Figure 5. Translocon complexes associated with importing prPORB

(a) [³⁵S]prPORB was incubated with chloroplasts under import conditions for 20 min. Total membranes from lysed chloroplasts were analyzed by sucrose density gradient as in Figure 2(a). (b) Fractions 3–10 from (a) were analyzed by BN-PAGE. The asterisk indicates the position of Rubisco holoenzyme. (c and d) Antibody-shift BN-PAGE analyses of the composition of the C1 and C2 complexes, respectively. Sucrose-density gradient fractions containing C1 or C2 were incubated with various antibodies, as labeled at the bottom, to remove possible components (pre., pre-immune serum of the respective antibody). The sharp bands between 880 and 1320 kDa were formed due to the presence of major serum proteins at the positions marked by asterisks. Anti-Tic110 antibodies were affinity purified and therefore did not contain the serum proteins.

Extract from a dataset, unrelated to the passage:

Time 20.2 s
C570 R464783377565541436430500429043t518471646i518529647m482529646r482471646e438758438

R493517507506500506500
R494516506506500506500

Figure 6. Model of translocon complex assembly states during precursor import into chloroplasts

During import, precursors first associate with the C1 complex composed of the Toc components. A population of C1 may contain Toc159 in a different conformation. Another distinct complex, C2, composed of the Toc components, Tic110, Hsp93, and hsp70 exists. However, whether C2 is an intermediate step between C1 and the Tic/Toc supercomplex is not clear. The presence of Tic22 and Tic20 in C2 has also not yet been demonstrated. Other additional translocon components, like Tic40, then assemble to form the Tic/Toc supercomplex. The scissor represents the stromal transit-peptide processing peptidase and its position indicates that processing most likely occurs at the supercomplex.